In 2020, Clédat co-authored 100 idées innovantes pour recruter des talents et les faire grandir with Laetitia Vitaud - a practical field guide to attracting and developing talent, distilling the ideas behind the platform into a book.

The four-day week, put to the test

Clédat is not content to preach better work from the outside. In 2019 Welcome to the Jungle ran a four-day work week trial from June to October. When it ended, the company kept it - permanently, and without cutting salaries. The bet was that a genuine day of decompression would give employees a stronger sense of control over their work and their lives. Clédat has said the extra day proved especially valuable when the pandemic arrived, helping the company handle the shift to hybrid work earlier than most.

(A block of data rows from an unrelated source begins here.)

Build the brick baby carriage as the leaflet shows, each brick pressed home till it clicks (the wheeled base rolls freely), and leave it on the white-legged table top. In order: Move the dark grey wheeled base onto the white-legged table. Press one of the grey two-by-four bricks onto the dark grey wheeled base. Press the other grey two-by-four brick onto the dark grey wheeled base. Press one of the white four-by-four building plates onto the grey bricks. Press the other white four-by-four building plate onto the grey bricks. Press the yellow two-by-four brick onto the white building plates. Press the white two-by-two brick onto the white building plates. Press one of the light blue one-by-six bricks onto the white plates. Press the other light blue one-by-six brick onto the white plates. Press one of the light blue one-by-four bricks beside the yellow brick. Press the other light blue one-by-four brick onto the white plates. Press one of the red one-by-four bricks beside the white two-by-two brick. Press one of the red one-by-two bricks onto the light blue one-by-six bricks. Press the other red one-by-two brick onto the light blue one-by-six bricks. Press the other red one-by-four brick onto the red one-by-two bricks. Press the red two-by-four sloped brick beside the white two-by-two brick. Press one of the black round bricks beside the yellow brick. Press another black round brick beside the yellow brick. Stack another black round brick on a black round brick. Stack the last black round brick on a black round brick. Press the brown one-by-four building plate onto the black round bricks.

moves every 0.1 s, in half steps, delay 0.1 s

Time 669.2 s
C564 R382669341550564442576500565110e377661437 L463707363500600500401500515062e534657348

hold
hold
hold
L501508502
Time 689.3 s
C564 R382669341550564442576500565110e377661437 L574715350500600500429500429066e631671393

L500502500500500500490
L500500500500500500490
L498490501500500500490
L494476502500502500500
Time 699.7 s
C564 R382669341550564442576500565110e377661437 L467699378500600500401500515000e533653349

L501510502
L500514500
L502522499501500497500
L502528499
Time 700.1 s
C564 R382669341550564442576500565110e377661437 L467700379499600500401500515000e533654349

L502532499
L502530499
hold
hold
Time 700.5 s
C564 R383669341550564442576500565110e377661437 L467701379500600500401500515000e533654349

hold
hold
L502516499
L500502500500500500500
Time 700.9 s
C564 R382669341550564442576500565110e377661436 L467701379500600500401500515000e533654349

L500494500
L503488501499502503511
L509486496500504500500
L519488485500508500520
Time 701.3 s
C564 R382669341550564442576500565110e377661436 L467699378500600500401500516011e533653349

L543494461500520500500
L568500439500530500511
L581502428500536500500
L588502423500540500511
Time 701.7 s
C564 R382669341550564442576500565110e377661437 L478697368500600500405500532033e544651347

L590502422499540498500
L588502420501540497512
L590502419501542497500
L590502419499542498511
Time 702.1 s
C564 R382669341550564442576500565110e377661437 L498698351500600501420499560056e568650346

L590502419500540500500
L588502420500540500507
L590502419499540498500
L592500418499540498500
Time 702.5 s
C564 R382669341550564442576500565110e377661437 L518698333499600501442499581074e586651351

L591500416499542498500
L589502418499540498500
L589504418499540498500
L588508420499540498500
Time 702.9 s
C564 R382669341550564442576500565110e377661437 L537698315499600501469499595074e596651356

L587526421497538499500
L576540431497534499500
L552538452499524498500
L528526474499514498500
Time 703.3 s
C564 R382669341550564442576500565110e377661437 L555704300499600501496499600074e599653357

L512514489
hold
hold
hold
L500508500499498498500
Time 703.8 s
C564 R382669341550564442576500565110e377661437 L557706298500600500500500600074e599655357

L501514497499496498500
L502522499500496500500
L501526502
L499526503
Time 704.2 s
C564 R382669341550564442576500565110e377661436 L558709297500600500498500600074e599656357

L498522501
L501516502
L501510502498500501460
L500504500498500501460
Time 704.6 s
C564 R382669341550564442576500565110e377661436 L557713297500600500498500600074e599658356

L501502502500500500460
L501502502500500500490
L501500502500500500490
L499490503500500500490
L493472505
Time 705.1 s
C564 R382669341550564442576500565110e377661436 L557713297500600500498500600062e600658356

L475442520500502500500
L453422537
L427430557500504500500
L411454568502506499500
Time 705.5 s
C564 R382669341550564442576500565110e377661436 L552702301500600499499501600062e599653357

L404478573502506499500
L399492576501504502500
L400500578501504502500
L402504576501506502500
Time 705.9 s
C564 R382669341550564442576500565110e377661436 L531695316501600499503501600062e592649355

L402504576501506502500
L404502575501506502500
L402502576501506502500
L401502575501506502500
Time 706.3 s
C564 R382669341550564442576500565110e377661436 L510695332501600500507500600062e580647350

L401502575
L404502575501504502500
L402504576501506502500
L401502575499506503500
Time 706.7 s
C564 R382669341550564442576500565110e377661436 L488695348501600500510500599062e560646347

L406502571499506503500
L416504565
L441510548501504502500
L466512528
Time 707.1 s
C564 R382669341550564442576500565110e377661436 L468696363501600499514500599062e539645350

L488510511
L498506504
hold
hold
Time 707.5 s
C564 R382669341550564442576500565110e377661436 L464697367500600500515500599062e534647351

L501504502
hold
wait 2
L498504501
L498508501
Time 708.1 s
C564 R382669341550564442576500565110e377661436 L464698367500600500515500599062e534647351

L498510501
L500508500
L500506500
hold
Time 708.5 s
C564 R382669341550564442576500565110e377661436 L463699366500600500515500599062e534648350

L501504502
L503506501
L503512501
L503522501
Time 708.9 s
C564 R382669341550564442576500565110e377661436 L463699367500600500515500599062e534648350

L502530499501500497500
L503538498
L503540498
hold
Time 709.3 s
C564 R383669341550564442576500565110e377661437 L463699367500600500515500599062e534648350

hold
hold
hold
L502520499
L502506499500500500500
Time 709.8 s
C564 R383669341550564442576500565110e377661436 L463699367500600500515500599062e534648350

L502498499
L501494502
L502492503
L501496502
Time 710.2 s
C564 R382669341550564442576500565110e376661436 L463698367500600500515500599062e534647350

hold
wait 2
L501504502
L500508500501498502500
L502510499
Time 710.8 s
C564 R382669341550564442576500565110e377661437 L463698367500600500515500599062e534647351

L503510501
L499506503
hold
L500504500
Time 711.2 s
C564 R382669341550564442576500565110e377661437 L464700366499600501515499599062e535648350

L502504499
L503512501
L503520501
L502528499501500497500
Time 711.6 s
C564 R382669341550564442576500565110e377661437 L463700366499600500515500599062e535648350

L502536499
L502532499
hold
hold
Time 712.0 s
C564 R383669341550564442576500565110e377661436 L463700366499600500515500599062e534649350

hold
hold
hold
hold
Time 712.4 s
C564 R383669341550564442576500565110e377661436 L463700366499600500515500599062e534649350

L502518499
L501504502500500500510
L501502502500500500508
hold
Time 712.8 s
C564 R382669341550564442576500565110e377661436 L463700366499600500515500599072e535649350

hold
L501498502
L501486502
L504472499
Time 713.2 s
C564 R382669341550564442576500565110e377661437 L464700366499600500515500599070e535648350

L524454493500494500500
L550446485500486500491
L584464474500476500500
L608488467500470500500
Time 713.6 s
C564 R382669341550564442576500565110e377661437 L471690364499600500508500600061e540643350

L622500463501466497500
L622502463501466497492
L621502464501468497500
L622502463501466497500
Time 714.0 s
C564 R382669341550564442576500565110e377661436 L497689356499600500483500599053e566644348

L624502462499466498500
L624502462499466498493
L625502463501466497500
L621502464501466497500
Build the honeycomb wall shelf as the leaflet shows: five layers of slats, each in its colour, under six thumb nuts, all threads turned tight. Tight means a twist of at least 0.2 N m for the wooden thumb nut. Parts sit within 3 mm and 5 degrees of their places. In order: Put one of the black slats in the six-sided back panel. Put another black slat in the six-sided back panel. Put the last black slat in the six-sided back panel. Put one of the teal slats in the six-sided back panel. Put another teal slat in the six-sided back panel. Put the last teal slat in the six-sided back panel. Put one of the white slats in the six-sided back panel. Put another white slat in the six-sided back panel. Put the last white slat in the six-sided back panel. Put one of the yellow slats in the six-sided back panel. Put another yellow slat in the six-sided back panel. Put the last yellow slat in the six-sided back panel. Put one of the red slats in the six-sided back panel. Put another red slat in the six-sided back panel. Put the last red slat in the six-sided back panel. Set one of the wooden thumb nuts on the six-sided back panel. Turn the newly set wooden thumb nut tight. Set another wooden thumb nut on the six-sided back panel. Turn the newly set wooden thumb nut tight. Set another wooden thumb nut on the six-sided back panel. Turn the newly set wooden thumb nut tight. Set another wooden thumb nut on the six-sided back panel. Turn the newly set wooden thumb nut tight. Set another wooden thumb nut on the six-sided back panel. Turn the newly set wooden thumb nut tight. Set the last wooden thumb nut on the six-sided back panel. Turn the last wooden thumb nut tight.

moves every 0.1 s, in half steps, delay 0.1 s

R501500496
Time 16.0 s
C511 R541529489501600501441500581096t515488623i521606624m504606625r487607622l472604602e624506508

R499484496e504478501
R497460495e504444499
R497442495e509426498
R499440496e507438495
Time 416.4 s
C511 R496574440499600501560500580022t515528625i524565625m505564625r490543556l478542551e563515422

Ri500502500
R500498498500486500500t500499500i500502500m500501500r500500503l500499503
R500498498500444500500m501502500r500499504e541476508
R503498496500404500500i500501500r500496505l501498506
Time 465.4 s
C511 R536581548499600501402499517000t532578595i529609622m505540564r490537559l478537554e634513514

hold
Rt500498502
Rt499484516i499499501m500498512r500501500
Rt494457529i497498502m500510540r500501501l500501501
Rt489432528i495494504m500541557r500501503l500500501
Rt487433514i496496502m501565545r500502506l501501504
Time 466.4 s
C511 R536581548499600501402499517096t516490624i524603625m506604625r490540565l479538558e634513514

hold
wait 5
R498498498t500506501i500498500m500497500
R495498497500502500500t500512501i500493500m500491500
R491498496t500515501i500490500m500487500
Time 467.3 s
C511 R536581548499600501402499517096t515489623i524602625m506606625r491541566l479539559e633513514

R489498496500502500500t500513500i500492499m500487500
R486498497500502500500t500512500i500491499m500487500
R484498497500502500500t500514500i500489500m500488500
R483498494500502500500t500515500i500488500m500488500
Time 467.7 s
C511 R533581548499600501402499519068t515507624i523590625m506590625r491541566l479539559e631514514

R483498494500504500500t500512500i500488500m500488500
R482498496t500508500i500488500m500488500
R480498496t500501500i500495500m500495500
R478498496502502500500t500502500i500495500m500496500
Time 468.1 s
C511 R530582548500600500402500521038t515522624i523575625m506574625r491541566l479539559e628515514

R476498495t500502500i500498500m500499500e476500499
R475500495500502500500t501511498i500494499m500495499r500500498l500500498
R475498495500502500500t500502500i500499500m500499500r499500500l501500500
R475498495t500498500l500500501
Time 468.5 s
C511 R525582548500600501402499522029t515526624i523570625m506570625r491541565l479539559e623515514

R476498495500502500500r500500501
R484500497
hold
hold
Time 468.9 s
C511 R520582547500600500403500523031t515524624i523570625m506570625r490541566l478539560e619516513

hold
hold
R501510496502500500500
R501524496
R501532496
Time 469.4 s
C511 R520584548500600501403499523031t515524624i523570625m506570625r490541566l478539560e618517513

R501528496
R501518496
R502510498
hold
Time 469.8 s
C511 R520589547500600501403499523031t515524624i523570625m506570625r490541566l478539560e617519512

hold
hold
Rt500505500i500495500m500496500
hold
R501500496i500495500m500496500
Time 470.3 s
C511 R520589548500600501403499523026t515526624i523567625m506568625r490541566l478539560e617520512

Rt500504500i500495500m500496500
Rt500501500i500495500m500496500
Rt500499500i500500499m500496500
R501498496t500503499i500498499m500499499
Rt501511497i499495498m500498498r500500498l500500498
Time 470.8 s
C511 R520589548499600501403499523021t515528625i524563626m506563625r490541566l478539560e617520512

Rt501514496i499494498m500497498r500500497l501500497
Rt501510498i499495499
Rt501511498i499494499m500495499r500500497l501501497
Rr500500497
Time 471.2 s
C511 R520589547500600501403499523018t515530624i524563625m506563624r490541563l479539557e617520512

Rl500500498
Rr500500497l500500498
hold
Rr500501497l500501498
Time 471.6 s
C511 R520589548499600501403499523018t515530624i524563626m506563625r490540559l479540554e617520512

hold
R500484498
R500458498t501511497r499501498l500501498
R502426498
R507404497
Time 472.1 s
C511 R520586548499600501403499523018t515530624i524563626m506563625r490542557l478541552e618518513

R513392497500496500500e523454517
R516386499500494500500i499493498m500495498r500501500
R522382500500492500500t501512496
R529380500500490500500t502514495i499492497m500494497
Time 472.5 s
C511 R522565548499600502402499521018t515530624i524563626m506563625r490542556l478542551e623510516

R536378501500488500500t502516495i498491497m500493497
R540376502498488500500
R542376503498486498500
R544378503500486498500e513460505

He is clear-eyed about the tensions remote work creates. "Teleworking is intrusive; it highlights differences in lifestyle and travel time," he has noted, arguing that companies need to design flexible offices and watch for career-progression gaps between remote and in-office staff. His skepticism about video-first work is blunt: "Zoom cannot be the work tool of the next 10 years." The future he describes is not a grid of faces but places and experiences worth showing up for.

Growth, in proportion

The funding trajectory tells the growth story in three rounds, capped by the 2023 Series C led with a roster of new backers alongside returning investors. The capital is earmarked for two things: sharpening employer-branding features and localizing the product for the American market.

2015-19
early
Pre-2023
~€29M
Series C
+€50M
Total
~€79M

On closing the round, Clédat struck a characteristically ambitious note: "This third funding round is a triumphant way to end 2022 - we have what it takes to keep revolutionizing the staffing sector." The United States is the obvious test. A French work-culture brand built on transparency now has to prove the idea resonates in a far larger, more crowded market.

What he is really building

Strip away the funding rounds and the rock-anthem name, and Clédat's project is consistent: make work more human, and make hiring honest. He has spent a decade arguing that companies win talent by showing the truth rather than selling a fantasy, and he has structured his own company - four-day week included - as a working proof of the argument. Whether that translates across the Atlantic is the open question of his next chapter. What is not in doubt is the conviction behind it, forged years ago in an office where the hours were long and the work felt like something that could, and should, be built better.

To stand out from the crowd, you need to show the working environment.
Teleworking is intrusive; it highlights differences in lifestyle and travel time.
Aim to do things ten times better, not ten percent better.